Inflation rose from 3.2% to 4.4% in April but could rise further in the months ahead due to a mixture of statistical base effects, movements in oil prices and an anticipated South African economic recovery, which would risk drawing interest rate rises from the SARB, although the bank recognised on Thursday that the Rand’s steamrolling 2021 rally has been helping to reign in those upside inflation risks in recent months by reducing the cost of imported goods.

“Going forward, a stronger exchange rate, ongoing moderation of unit labour costs, and sustained economic slack are expected to offset higher electricity and food price inflation, keeping the headline inflation forecast relatively stable,” says Governor Lesetja Kganyago in the SARB’s May monetary policy statement.

“Expectations of future inflation have broadly stabilised at around 4% for 2021 and 4.2% for 2022,” he said.

SARB forecasts

Above: South African Reserve Bank forecasts, May 2021.

The Reserve Bank now expects South Africa’s economy to grow by 4.2% this year, up from 3.8% at the time of the April policy statement and partially reversing a 7% decline seen in 2020, although growth in 2022 and 2023 was seen around 10 basis points weaker in each year than previously.

The main inflation rate was seen coming in around 4.2% for this year, down from 4.3% in the prior meeting with expectations for 2022 and 2023 left unchanged at 4.4% and 4.5% respectively.

“The overall risks to the inflation outlook appear to be to the upside,” the statement warned.

Meanwhile, SARB rate setters revised up their expectations for the South African Rand compared to major trade-partner currencies with the nominal-effective-exchange-rate or trade-weighted exchange rate seen coming in 7.8% higher for 2021.

SARB forecasts suggest the bank also anticipates that the Rand will only give back a small portion of that gain in 2022 and subsequent years whereas back in April the trade-weighted Rand was expected to rise by only 2.1% this year before falling by a larger -2.4% next year.

EM Carry

Above: Investec graph showing incremental returns earned by investors in emerging market bonds.

“Risk-on sentiment in global financial markets has been a key driver of the rand’s appreciation, as have the strength of commodity prices in the current boom, but SA itself is showing some progress, albeit slow, on structural reform and the outlook has brightened,” says Annabel Bishop, chief economist at Investec.

The commodity-sensitive Rand has outperformed all of its largest developed and emerging market currencies over multiple horizons this year, aided by an improvement in domestic infection trends that has enabled the economy to reopen and operate with lesser hindrance.

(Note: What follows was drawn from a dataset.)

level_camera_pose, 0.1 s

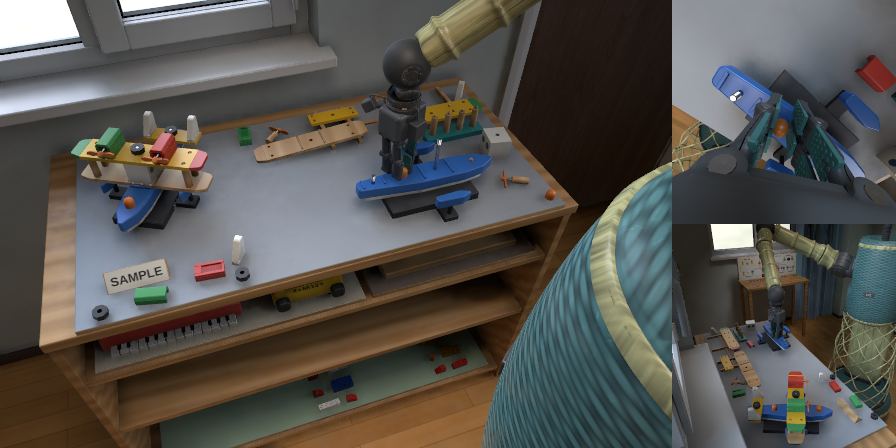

Meanwhile, the Rand’s ‘fair value’ or underlying fundamental value perceived by commercial bank financial models has risen sharply as a result, although it could soon benefit from further domestic and fundamental tailwinds if South Africa’s political leaders are able to make progress with domestic structural economic reforms.

"The repair and resolution of SA’s main structural challenges and constraints to strong economic growth remains key, including limitations on electricity and water supply and SA’s transport systems and onerous bureaucracy. However, quicker reforms will quicken growth,” Bishop says.

“SA could see an even faster economic growth trajectory out to 2026, and higher levels of employment and incomes, if it achieves Vulindlela quickly, instead of the slow pace of implementation since 2018,” adds Bishop.

USD to ZAR weekly

Above: USD/ZAR shown at monthly intervals with Fibonacci retracements of 2018 uptrend, 2011 trendline and GBP/ZAR.